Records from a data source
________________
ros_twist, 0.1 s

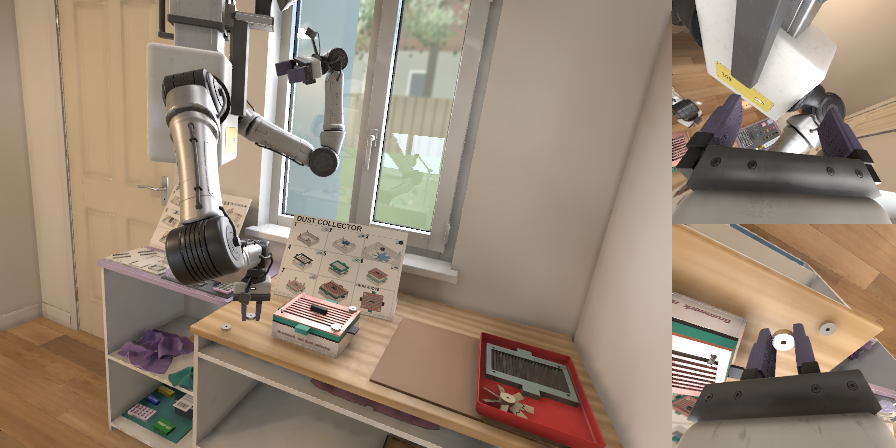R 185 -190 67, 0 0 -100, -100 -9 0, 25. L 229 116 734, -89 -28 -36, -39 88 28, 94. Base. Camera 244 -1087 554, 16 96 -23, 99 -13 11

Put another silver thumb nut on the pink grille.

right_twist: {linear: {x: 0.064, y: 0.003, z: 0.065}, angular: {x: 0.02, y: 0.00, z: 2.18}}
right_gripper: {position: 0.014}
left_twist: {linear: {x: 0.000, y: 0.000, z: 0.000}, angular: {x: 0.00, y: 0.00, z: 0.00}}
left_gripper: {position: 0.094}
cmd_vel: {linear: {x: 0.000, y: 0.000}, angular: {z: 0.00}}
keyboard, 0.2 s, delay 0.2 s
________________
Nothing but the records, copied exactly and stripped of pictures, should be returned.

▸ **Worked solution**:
ros_twist, 0.1 s

R 185 -190 67, 0 0 -100, -100 -9 0, 25. L 229 116 734, -89 -28 -36, -39 88 28, 94. Base. Camera 244 -1087 554, 16 96 -23, 99 -13 11

Put another silver thumb nut on the pink grille.

right_twist: {linear: {x: 0.064, y: 0.003, z: 0.065}, angular: {x: 0.02, y: 0.00, z: 2.18}}
right_gripper: {position: 0.014}
left_twist: {linear: {x: 0.000, y: 0.000, z: 0.000}, angular: {x: 0.00, y: 0.00, z: 0.00}}
left_gripper: {position: 0.094}
cmd_vel: {linear: {x: 0.000, y: 0.000}, angular: {z: 0.00}}
keyboard, 0.2 s, delay 0.2 s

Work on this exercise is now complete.